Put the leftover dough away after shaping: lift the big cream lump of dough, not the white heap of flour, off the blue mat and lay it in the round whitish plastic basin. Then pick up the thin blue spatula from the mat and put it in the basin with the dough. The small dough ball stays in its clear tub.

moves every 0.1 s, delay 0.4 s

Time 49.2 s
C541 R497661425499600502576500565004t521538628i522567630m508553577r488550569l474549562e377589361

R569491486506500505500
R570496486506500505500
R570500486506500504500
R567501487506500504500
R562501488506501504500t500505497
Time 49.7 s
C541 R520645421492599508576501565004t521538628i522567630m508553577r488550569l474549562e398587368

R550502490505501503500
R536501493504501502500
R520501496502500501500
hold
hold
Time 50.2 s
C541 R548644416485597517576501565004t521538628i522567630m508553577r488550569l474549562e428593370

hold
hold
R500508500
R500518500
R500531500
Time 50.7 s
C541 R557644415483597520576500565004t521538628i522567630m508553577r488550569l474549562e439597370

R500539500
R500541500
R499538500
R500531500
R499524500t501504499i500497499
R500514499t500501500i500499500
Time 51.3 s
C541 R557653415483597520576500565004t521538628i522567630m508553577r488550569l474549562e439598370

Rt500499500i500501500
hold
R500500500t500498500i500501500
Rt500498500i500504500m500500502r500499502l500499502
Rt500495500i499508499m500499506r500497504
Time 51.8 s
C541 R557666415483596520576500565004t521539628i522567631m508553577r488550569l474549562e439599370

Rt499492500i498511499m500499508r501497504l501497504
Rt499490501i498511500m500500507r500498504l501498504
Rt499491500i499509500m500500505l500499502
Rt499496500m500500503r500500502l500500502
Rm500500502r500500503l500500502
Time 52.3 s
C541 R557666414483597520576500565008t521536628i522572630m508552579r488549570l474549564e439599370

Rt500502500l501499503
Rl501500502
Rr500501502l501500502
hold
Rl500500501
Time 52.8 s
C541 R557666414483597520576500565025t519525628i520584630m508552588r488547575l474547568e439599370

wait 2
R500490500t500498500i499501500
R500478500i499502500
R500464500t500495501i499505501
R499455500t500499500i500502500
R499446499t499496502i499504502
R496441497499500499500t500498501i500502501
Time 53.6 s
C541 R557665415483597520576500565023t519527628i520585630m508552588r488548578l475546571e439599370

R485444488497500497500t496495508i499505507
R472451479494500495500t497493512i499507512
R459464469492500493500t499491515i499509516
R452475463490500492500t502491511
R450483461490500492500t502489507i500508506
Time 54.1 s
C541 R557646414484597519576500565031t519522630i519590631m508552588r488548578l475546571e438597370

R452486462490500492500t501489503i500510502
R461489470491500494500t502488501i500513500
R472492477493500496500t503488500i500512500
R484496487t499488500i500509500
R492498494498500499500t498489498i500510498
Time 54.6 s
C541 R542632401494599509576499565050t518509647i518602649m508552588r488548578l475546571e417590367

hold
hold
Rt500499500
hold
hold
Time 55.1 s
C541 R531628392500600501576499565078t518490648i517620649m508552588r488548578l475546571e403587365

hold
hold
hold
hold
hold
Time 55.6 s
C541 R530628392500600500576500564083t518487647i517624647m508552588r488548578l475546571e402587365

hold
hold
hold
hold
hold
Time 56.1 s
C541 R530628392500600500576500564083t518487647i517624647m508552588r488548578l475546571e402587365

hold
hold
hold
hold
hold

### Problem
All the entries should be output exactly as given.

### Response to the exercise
Put the leftover dough away after shaping: lift the big cream lump of dough, not the white heap of flour, off the blue mat and lay it in the round whitish plastic basin. Then pick up the thin blue spatula from the mat and put it in the basin with the dough. The small dough ball stays in its clear tub.

moves every 0.1 s, delay 0.4 s

Time 49.2 s
C541 R497661425499600502576500565004t521538628i522567630m508553577r488550569l474549562e377589361

R569491486506500505500
R570496486506500505500
R570500486506500504500
R567501487506500504500
R562501488506501504500t500505497
Time 49.7 s
C541 R520645421492599508576501565004t521538628i522567630m508553577r488550569l474549562e398587368

R550502490505501503500
R536501493504501502500
R520501496502500501500
hold
hold
Time 50.2 s
C541 R548644416485597517576501565004t521538628i522567630m508553577r488550569l474549562e428593370

hold
hold
R500508500
R500518500
R500531500
Time 50.7 s
C541 R557644415483597520576500565004t521538628i522567630m508553577r488550569l474549562e439597370

R500539500
R500541500
R499538500
R500531500
R499524500t501504499i500497499
R500514499t500501500i500499500
Time 51.3 s
C541 R557653415483597520576500565004t521538628i522567630m508553577r488550569l474549562e439598370

Rt500499500i500501500
hold
R500500500t500498500i500501500
Rt500498500i500504500m500500502r500499502l500499502
Rt500495500i499508499m500499506r500497504
Time 51.8 s
C541 R557666415483596520576500565004t521539628i522567631m508553577r488550569l474549562e439599370

Rt499492500i498511499m500499508r501497504l501497504
Rt499490501i498511500m500500507r500498504l501498504
Rt499491500i499509500m500500505l500499502
Rt499496500m500500503r500500502l500500502
Rm500500502r500500503l500500502
Time 52.3 s
C541 R557666414483597520576500565008t521536628i522572630m508552579r488549570l474549564e439599370

Rt500502500l501499503
Rl501500502
Rr500501502l501500502
hold
Rl500500501
Time 52.8 s
C541 R557666414483597520576500565025t519525628i520584630m508552588r488547575l474547568e439599370

wait 2
R500490500t500498500i499501500
R500478500i499502500
R500464500t500495501i499505501
R499455500t500499500i500502500
R499446499t499496502i499504502
R496441497499500499500t500498501i500502501
Time 53.6 s
C541 R557665415483597520576500565023t519527628i520585630m508552588r488548578l475546571e439599370

R485444488497500497500t496495508i499505507
R472451479494500495500t497493512i499507512
R459464469492500493500t499491515i499509516
R452475463490500492500t502491511
R450483461490500492500t502489507i500508506
Time 54.1 s
C541 R557646414484597519576500565031t519522630i519590631m508552588r488548578l475546571e438597370

R452486462490500492500t501489503i500510502
R461489470491500494500t502488501i500513500
R472492477493500496500t503488500i500512500
R484496487t499488500i500509500
R492498494498500499500t498489498i500510498
Time 54.6 s
C541 R542632401494599509576499565050t518509647i518602649m508552588r488548578l475546571e417590367

hold
hold
Rt500499500
hold
hold
Time 55.1 s
C541 R531628392500600501576499565078t518490648i517620649m508552588r488548578l475546571e403587365

hold
hold
hold
hold
hold
Time 55.6 s
C541 R530628392500600500576500564083t518487647i517624647m508552588r488548578l475546571e402587365

hold
hold
hold
hold
hold
Time 56.1 s
C541 R530628392500600500576500564083t518487647i517624647m508552588r488548578l475546571e402587365

hold
hold
hold
hold
hold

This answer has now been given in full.